Of course, the miners’ CEOs are not stupid.  Thus the CEO of Anglo-American recognises that demand will slow:

China will not spend what it has been spending on infrastructure.There are still plenty of buildings with no one in them”

LOW-COST IS NO LONGER A GUARANTEE OF FUTURE SUCCESS
Instead, the problem is the lack of challenge.  Nobody at senior levels dares to say the obvious, that this is going to be a major disaster and needs to be stopped now.  Instead, groupthink takes over, and they convince themselves that someone else will shutdown.Iron ore Sept14

Yet a moment’s research would show that low-cost on its own is no guarantee of profitability in an over-supplied market.  Large companies rarely shutdown because of cost issues:

  • Even if they go bankrupt, there is always a new investor prepared to pay pennies on the dollar for a punt that things might get better
  • And failing that, governments will often nationalise the operation to preserve jobs and tax revenues

Plus, of course, much of the assumed demand in China has been fictional.  As the blog’s ‘Your Compass on China’ Research Note highlighted in June, more than 100 million tonnes of iron ore is currently in bonded warehouses in China, being used as collateral to finance the housing bubble.  That is 10% of the current market, on its own.
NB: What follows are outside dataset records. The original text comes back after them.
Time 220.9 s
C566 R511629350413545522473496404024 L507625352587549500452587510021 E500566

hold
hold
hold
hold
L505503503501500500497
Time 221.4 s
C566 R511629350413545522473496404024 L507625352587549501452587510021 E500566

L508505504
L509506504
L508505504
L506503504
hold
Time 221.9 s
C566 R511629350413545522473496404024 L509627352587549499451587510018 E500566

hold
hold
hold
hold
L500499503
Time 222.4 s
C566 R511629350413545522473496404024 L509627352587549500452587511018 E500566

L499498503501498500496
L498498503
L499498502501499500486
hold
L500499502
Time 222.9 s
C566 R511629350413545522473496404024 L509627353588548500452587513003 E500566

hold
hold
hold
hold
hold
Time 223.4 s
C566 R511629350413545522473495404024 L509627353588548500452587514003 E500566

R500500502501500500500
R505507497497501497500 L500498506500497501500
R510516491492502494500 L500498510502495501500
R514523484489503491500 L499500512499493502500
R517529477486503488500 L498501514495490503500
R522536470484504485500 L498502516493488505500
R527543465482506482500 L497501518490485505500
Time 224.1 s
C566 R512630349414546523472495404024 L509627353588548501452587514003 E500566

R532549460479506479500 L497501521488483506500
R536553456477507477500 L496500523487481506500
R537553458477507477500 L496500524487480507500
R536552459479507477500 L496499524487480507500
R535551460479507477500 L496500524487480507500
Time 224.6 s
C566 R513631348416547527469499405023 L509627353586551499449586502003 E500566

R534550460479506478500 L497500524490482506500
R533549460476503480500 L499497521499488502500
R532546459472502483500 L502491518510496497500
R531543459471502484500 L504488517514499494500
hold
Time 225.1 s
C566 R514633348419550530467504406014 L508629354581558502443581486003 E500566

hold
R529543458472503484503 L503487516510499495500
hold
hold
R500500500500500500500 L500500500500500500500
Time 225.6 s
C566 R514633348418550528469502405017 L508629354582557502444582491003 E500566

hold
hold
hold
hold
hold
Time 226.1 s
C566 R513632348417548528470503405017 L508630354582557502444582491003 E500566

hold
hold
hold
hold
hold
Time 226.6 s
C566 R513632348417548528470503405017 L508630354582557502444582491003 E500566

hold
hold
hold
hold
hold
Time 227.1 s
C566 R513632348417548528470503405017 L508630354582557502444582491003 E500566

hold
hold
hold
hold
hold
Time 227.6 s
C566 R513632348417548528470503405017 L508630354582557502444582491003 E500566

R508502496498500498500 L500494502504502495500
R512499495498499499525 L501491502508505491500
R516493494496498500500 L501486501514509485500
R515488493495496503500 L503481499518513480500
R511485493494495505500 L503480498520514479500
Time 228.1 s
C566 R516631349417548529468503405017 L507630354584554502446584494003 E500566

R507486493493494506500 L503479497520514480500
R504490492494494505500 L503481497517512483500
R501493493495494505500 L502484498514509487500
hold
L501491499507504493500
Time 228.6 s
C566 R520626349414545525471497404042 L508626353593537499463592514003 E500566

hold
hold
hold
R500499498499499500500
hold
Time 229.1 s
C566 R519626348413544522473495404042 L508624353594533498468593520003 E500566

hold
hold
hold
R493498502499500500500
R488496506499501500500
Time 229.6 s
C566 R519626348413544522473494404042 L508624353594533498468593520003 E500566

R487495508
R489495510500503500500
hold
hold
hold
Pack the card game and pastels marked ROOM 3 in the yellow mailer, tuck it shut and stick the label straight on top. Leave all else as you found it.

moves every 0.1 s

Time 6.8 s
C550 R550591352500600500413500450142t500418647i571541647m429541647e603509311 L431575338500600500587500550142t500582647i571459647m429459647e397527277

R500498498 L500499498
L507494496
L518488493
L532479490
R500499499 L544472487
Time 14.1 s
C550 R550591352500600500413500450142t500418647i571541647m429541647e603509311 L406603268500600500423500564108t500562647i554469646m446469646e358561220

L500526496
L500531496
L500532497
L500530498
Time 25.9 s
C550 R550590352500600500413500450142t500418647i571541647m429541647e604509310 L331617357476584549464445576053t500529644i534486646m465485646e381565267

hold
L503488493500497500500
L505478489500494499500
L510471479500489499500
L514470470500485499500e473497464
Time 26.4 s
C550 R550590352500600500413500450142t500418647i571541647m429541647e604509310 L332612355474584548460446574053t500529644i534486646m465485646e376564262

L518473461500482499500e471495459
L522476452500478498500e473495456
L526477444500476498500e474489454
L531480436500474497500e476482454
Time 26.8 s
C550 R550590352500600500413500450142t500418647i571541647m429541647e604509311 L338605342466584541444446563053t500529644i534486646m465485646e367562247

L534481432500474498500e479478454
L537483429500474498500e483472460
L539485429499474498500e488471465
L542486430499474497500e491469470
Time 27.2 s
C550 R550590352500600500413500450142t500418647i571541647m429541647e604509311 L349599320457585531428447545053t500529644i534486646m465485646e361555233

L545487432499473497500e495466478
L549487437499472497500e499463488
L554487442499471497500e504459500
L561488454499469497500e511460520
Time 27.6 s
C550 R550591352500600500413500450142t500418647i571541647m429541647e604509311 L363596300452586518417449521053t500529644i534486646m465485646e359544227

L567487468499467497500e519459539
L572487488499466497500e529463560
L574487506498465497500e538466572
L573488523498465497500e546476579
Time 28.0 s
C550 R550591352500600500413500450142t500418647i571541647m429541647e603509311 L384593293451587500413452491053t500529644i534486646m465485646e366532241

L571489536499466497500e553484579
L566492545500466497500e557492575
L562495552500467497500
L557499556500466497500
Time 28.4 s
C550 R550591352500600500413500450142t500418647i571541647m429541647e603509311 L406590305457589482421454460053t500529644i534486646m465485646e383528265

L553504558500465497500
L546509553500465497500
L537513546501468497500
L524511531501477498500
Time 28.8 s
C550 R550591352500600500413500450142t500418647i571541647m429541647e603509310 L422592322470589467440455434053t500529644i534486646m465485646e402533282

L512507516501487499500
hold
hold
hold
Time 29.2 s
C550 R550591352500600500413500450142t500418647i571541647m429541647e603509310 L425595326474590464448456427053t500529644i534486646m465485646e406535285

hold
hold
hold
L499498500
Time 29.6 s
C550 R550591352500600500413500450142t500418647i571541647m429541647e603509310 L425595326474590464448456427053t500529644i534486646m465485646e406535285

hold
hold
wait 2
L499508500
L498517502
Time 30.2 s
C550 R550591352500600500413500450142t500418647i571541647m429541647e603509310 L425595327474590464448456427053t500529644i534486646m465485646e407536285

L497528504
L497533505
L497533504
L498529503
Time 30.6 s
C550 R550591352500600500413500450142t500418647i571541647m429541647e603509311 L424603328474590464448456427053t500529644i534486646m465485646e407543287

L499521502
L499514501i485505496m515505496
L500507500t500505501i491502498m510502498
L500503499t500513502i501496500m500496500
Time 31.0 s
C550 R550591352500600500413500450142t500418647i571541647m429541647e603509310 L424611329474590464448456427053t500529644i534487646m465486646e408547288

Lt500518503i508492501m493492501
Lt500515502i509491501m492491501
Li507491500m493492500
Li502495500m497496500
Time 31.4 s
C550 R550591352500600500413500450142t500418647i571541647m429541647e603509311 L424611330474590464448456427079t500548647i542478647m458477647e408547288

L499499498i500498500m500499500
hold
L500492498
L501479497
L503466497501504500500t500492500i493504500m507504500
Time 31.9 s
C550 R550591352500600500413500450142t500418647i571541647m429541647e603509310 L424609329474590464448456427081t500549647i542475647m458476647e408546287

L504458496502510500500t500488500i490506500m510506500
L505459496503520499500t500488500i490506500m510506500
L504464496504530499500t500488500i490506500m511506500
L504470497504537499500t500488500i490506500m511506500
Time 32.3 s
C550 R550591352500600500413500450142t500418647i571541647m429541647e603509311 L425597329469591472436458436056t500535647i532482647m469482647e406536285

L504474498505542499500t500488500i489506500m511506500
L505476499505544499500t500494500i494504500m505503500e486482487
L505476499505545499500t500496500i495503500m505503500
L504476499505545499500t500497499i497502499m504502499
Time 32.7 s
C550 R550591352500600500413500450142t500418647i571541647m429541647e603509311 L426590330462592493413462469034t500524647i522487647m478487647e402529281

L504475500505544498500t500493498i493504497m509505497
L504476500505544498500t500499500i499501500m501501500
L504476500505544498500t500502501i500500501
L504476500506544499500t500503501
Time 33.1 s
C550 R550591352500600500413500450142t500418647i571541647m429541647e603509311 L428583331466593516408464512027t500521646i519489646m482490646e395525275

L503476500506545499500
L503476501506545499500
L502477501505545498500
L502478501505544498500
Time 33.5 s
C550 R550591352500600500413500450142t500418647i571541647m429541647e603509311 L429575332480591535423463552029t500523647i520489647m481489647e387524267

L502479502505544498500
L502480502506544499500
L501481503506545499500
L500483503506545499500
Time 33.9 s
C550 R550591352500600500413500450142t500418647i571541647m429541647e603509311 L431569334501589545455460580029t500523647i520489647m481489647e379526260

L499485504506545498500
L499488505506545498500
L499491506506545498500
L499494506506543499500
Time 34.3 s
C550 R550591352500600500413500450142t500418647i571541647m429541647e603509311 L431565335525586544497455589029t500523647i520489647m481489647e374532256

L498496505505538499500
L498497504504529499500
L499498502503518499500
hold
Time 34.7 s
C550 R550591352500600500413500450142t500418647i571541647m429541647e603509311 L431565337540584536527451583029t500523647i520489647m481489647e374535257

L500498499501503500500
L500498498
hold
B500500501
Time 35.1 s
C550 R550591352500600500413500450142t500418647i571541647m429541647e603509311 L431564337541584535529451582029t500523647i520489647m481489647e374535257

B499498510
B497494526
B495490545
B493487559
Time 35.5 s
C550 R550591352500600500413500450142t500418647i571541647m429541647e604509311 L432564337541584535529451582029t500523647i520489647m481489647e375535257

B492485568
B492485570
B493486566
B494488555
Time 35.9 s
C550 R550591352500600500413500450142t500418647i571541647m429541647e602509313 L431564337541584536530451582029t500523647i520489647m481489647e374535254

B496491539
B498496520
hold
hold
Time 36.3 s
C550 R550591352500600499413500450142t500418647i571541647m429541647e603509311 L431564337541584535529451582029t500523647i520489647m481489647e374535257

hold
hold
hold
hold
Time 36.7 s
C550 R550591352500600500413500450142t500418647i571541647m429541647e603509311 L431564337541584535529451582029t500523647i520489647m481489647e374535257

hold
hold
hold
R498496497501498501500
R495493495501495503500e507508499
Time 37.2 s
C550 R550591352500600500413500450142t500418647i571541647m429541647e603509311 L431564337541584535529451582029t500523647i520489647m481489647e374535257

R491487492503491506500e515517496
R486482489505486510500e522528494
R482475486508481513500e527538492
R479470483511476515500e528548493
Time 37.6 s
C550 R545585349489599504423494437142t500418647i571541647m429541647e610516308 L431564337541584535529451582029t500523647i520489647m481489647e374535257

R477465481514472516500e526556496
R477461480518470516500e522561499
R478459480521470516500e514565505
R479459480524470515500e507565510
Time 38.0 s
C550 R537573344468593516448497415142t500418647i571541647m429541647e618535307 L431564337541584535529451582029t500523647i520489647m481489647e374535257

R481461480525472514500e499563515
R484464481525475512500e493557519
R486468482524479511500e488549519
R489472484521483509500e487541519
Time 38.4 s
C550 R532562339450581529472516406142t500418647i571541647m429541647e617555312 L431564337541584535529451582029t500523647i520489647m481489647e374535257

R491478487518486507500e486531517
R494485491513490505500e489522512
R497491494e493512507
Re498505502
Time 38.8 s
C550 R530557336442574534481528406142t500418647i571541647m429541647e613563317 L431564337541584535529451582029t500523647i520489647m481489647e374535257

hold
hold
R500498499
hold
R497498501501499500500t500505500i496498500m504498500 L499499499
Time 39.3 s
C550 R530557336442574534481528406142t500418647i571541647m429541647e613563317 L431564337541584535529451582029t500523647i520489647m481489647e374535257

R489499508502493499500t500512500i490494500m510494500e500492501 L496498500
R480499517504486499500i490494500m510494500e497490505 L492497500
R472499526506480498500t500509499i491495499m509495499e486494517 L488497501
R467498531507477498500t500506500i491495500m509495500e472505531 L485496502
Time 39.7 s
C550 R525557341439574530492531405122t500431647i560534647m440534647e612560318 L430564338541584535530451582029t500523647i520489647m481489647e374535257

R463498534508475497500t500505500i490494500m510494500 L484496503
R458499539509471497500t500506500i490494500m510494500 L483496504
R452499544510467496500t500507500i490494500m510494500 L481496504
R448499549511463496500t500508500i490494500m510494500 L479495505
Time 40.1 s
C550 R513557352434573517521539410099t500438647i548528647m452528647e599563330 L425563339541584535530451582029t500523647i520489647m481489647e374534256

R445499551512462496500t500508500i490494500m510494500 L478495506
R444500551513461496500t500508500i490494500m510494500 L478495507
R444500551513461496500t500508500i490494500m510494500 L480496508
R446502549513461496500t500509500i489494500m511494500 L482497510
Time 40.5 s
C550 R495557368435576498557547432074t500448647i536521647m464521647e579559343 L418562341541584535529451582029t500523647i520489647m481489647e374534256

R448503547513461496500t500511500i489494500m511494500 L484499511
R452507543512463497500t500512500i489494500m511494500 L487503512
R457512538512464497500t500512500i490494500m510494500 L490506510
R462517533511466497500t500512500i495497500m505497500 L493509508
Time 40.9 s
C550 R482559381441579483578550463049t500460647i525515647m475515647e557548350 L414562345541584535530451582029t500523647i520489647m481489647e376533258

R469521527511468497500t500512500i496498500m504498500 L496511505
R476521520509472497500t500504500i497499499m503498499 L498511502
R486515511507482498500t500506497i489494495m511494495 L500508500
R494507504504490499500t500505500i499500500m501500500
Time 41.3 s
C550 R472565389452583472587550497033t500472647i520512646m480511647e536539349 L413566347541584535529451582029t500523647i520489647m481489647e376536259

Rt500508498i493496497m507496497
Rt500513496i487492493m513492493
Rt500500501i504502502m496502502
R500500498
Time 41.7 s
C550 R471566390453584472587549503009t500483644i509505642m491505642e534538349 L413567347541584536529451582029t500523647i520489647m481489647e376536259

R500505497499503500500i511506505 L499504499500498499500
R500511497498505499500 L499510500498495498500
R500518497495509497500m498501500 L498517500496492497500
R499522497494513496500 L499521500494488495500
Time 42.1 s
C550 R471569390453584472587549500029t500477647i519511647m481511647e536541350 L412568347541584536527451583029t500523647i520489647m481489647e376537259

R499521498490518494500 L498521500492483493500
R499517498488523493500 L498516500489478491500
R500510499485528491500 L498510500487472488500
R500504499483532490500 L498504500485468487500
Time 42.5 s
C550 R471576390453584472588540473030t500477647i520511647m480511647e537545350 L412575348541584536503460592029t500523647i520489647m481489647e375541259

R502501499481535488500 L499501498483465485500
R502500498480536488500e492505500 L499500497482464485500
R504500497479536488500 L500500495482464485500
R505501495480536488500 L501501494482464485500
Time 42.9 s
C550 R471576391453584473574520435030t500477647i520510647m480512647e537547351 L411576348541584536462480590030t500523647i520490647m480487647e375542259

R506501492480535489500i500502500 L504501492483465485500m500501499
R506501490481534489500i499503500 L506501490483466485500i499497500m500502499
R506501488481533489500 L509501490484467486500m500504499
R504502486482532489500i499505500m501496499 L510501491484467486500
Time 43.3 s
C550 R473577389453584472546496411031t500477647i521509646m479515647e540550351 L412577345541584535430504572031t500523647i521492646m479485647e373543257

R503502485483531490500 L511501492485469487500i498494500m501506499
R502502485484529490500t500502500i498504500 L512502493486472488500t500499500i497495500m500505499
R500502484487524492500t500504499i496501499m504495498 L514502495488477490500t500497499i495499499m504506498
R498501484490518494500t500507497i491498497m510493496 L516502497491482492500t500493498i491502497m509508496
Thus it is wishful thinking by the producers to imagine that someone else will rescue them from their ill-advised investments.  As the chart shows, prices have already more than halved from their peak.

But prices are still more than five times the level of 10 years ago.  And so the logical direction is for them to continue downwards, by a long way, as it is most unlikely that Chinese developments will make them profitable.

Why should Chinese plants shutdown on economic grounds?  China’s declared policy is “socialism with Chinese characteristics”.  And it will not allow jobs to be lost if this means its government might lose power due to social unrest.

Already a Reuters analysis suggests local government and other subsidies were responsible for four-fifths of reported H1 profits in China’s steel industry.

This leads the blog to wonder whether someone needs to arrange for a classroom of children to point this out to mining company investors instead?